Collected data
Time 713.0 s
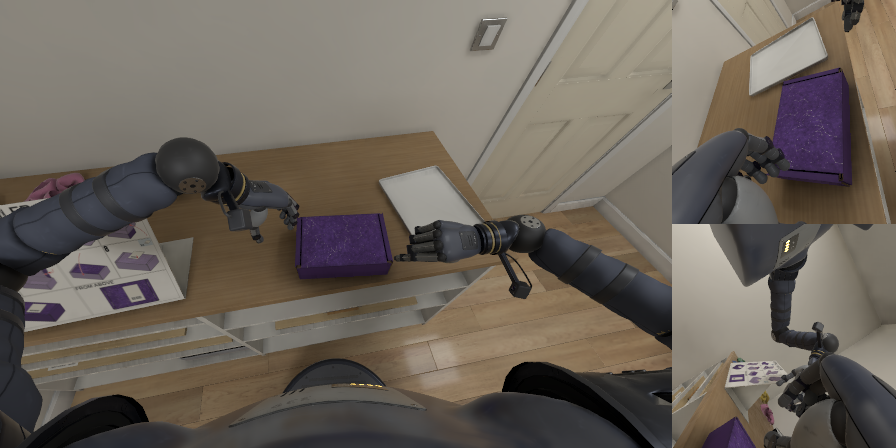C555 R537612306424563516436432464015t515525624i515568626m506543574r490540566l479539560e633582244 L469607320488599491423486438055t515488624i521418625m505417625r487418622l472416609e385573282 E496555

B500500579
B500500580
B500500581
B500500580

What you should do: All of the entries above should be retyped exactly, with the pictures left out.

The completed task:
Time 713.0 s
C555 R537612306424563516436432464015t515525624i515568626m506543574r490540566l479539560e633582244 L469607320488599491423486438055t515488624i521418625m505417625r487418622l472416609e385573282 E496555

B500500579
B500500580
B500500581
B500500580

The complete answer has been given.